MANDARIN: Mixture-of-Experts Framework for Dynamic Delirium and Coma Prediction in ICU Patients: Development and Validation of an Acute Brain Dysfunction Prediction Model
Journal:
arXiv
Published Date:
Mar 8, 2025
Abstract
Acute brain dysfunction (ABD) is a common, severe ICU complication,
presenting as delirium or coma and leading to prolonged stays, increased
mortality, and cognitive decline. Traditional screening tools like the Glasgow
Coma Scale (GCS), Confusion Assessment Method (CAM), and Richmond
Agitation-Sedation Scale (RASS) rely on intermittent assessments, causing
delays and inconsistencies. In this study, we propose MANDARIN
(Mixture-of-Experts Framework for Dynamic Delirium and Coma Prediction in ICU
Patients), a 1.5M-parameter mixture-of-experts neural network to predict ABD in
real-time among ICU patients. The model integrates temporal and static data
from the ICU to predict the brain status in the next 12 to 72 hours, using a
multi-branch approach to account for current brain status. The MANDARIN model
was trained on data from 92,734 patients (132,997 ICU admissions) from 2
hospitals between 2008-2019 and validated externally on data from 11,719
patients (14,519 ICU admissions) from 15 hospitals and prospectively on data
from 304 patients (503 ICU admissions) from one hospital in 2021-2024. Three
datasets were used: the University of Florida Health (UFH) dataset, the
electronic ICU Collaborative Research Database (eICU), and the Medical
Information Mart for Intensive Care (MIMIC)-IV dataset. MANDARIN significantly
outperforms the baseline neurological assessment scores (GCS, CAM, and RASS)

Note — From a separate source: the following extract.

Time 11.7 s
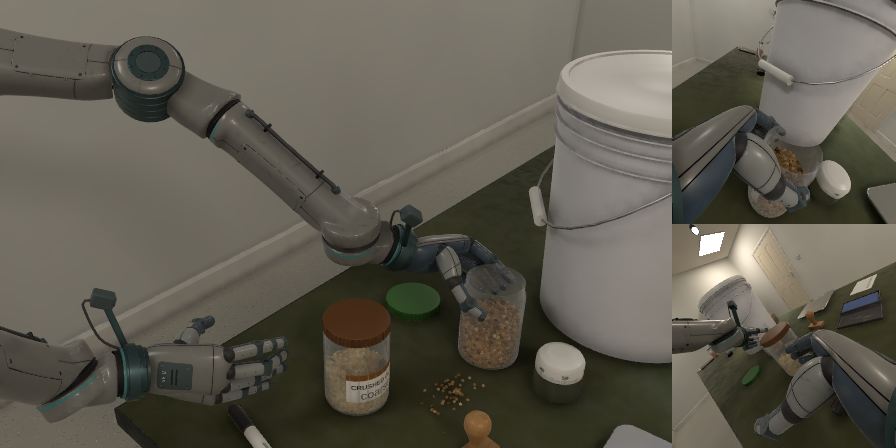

for delirium prediction in both external (AUROC 75.5% CI: 74.2%-76.8% vs 68.3%
CI: 66.9%-69.5%) and prospective (AUROC 82.0% CI: 74.8%-89.2% vs 72.7% CI:
65.5%-81.0%) cohorts, as well as for coma prediction (external AUROC 87.3% CI:
85.9%-89.0% vs 72.8% CI: 70.6%-74.9%, and prospective AUROC 93.4% CI:
88.5%-97.9% vs 67.7% CI: 57.7%-76.8%) with a 12-hour lead time. This tool has
the potential to assist clinicians in decision-making by continuously
monitoring the brain status of patients in the ICU.